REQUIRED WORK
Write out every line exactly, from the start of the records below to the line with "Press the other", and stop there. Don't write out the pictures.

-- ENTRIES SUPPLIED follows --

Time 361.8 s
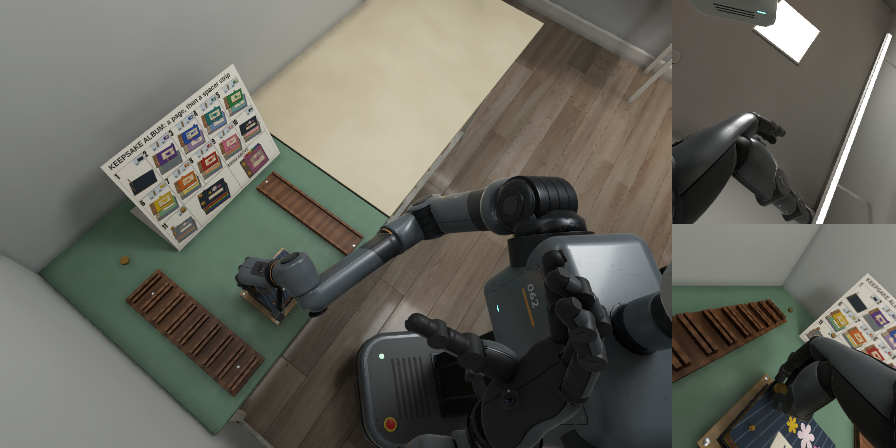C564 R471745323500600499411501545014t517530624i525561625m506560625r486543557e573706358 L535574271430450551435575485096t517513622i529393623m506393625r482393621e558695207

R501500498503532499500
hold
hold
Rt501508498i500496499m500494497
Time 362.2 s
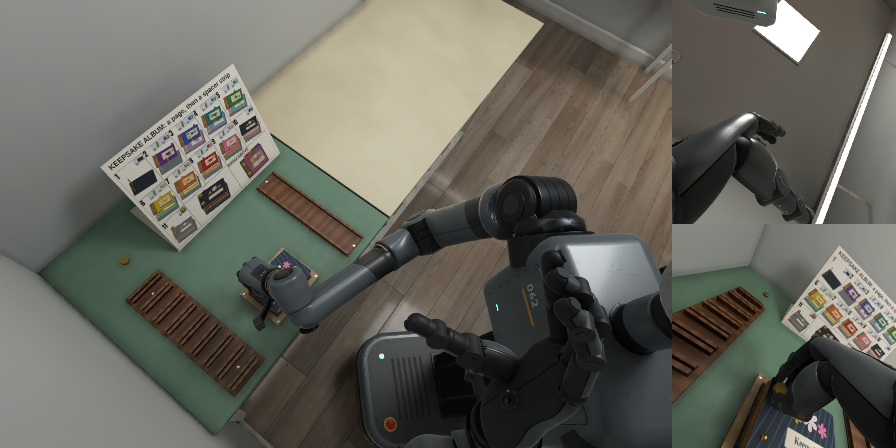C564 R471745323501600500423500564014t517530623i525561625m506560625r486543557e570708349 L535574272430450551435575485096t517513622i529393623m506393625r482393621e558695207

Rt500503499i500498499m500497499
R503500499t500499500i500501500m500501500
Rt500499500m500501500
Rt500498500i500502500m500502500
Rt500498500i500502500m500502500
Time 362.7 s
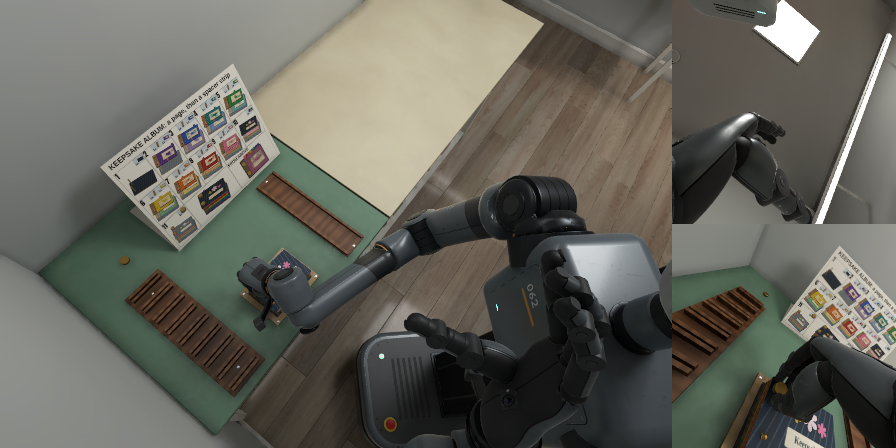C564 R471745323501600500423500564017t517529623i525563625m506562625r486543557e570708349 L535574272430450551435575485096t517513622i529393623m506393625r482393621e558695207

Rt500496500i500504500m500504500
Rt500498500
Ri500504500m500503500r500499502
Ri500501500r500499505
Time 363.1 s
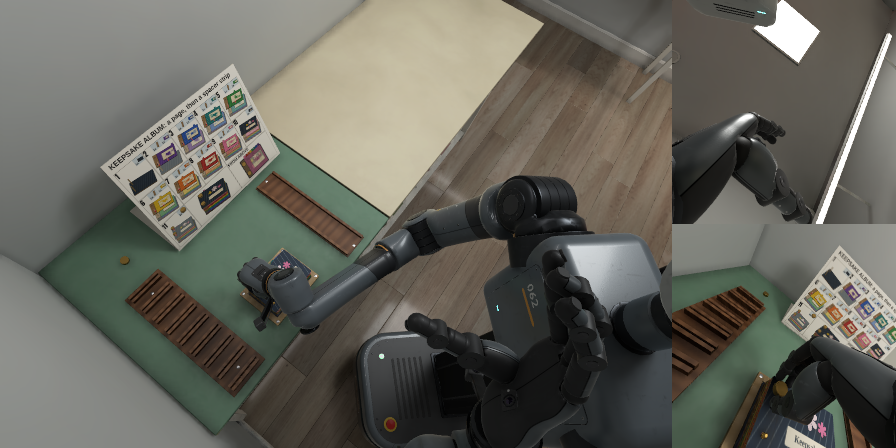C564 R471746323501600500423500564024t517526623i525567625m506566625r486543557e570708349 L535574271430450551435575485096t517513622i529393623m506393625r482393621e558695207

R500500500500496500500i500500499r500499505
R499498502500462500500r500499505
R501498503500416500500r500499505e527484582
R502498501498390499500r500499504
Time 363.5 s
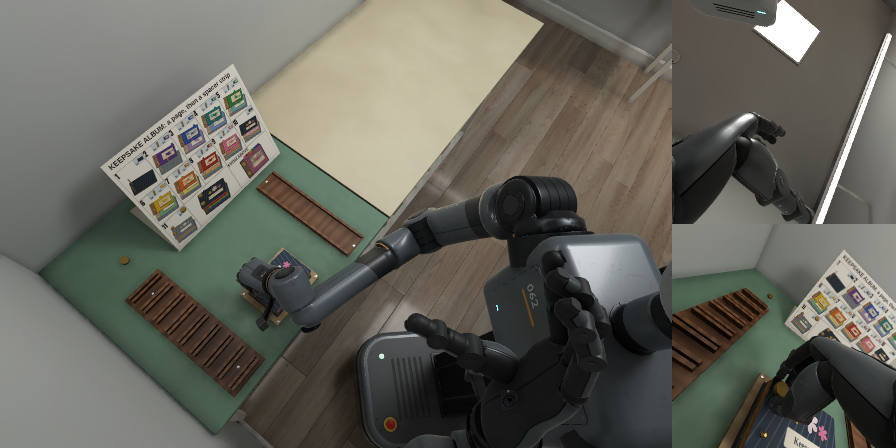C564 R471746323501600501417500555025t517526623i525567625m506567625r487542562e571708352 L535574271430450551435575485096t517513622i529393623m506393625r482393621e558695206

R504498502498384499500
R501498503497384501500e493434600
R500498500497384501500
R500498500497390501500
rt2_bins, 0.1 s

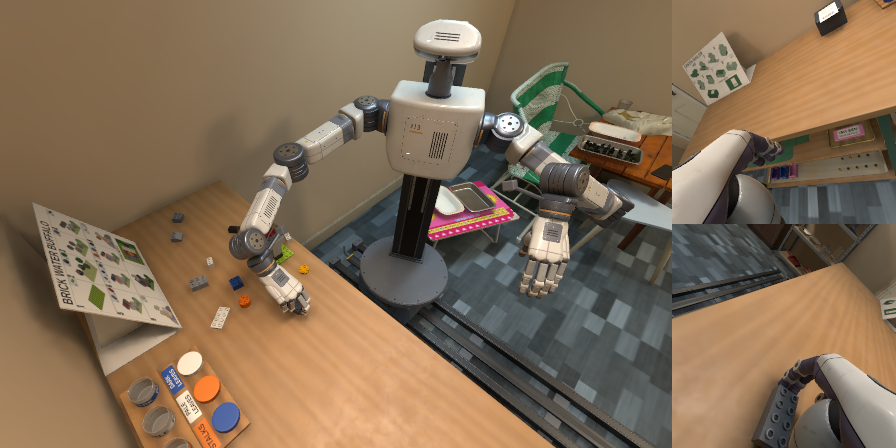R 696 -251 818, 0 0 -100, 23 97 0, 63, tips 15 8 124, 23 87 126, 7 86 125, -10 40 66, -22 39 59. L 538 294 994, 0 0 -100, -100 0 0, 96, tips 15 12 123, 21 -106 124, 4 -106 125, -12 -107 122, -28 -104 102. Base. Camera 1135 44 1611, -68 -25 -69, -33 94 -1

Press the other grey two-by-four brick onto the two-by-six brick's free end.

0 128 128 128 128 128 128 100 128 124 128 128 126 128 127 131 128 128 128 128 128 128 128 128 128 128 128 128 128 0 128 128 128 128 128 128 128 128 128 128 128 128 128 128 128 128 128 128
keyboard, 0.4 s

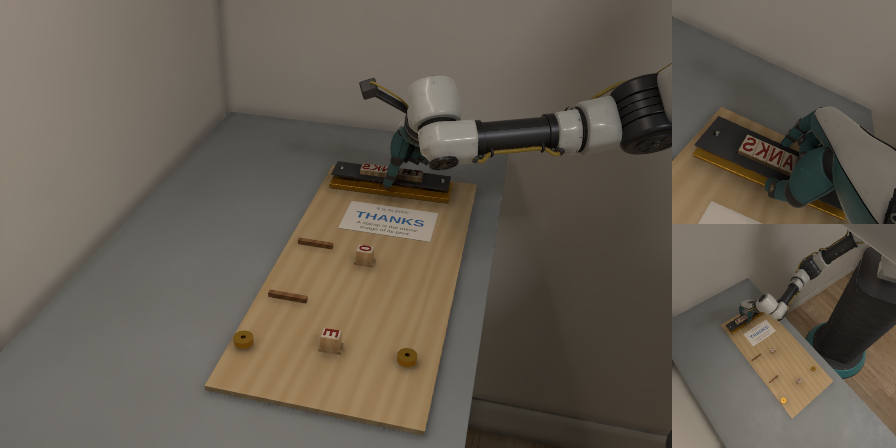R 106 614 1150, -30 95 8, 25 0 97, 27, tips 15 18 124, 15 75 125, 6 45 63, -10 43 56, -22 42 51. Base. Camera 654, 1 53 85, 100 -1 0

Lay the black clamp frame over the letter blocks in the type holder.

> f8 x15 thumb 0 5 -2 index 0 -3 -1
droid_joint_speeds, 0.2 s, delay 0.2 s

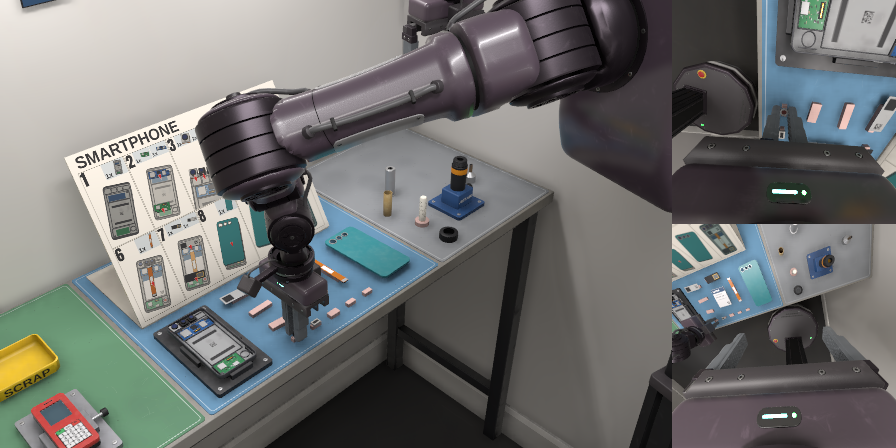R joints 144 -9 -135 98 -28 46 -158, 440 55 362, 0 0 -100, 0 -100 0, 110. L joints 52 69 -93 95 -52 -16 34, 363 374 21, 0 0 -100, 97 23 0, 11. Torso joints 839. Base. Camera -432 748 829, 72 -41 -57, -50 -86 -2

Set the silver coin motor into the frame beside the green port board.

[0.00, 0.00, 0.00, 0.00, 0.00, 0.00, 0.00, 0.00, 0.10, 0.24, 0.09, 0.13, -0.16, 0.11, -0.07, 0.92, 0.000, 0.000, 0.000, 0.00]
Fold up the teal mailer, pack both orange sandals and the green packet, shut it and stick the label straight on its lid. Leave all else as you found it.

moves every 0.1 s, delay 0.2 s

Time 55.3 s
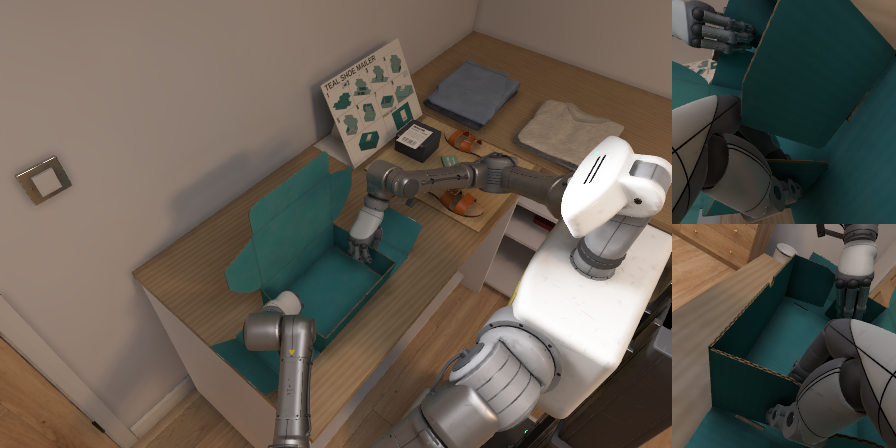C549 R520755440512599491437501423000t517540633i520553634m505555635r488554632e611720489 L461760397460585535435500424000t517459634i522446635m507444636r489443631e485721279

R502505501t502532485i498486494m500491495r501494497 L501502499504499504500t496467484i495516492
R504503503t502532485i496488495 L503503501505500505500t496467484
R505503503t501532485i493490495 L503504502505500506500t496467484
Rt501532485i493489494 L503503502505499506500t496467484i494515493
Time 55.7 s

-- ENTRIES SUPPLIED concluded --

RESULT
Time 361.8 s
C564 R471745323500600499411501545014t517530624i525561625m506560625r486543557e573706358 L535574271430450551435575485096t517513622i529393623m506393625r482393621e558695207

R501500498503532499500
hold
hold
Rt501508498i500496499m500494497
Time 362.2 s
C564 R471745323501600500423500564014t517530623i525561625m506560625r486543557e570708349 L535574272430450551435575485096t517513622i529393623m506393625r482393621e558695207

Rt500503499i500498499m500497499
R503500499t500499500i500501500m500501500
Rt500499500m500501500
Rt500498500i500502500m500502500
Rt500498500i500502500m500502500
Time 362.7 s
C564 R471745323501600500423500564017t517529623i525563625m506562625r486543557e570708349 L535574272430450551435575485096t517513622i529393623m506393625r482393621e558695207

Rt500496500i500504500m500504500
Rt500498500
Ri500504500m500503500r500499502
Ri500501500r500499505
Time 363.1 s
C564 R471746323501600500423500564024t517526623i525567625m506566625r486543557e570708349 L535574271430450551435575485096t517513622i529393623m506393625r482393621e558695207

R500500500500496500500i500500499r500499505
R499498502500462500500r500499505
R501498503500416500500r500499505e527484582
R502498501498390499500r500499504
Time 363.5 s
C564 R471746323501600501417500555025t517526623i525567625m506567625r487542562e571708352 L535574271430450551435575485096t517513622i529393623m506393625r482393621e558695206

R504498502498384499500
R501498503497384501500e493434600
R500498500497384501500
R500498500497390501500
rt2_bins, 0.1 s

R 696 -251 818, 0 0 -100, 23 97 0, 63, tips 15 8 124, 23 87 126, 7 86 125, -10 40 66, -22 39 59. L 538 294 994, 0 0 -100, -100 0 0, 96, tips 15 12 123, 21 -106 124, 4 -106 125, -12 -107 122, -28 -104 102. Base. Camera 1135 44 1611, -68 -25 -69, -33 94 -1

Press the other grey two-by-four brick onto the two-by-six brick's free end.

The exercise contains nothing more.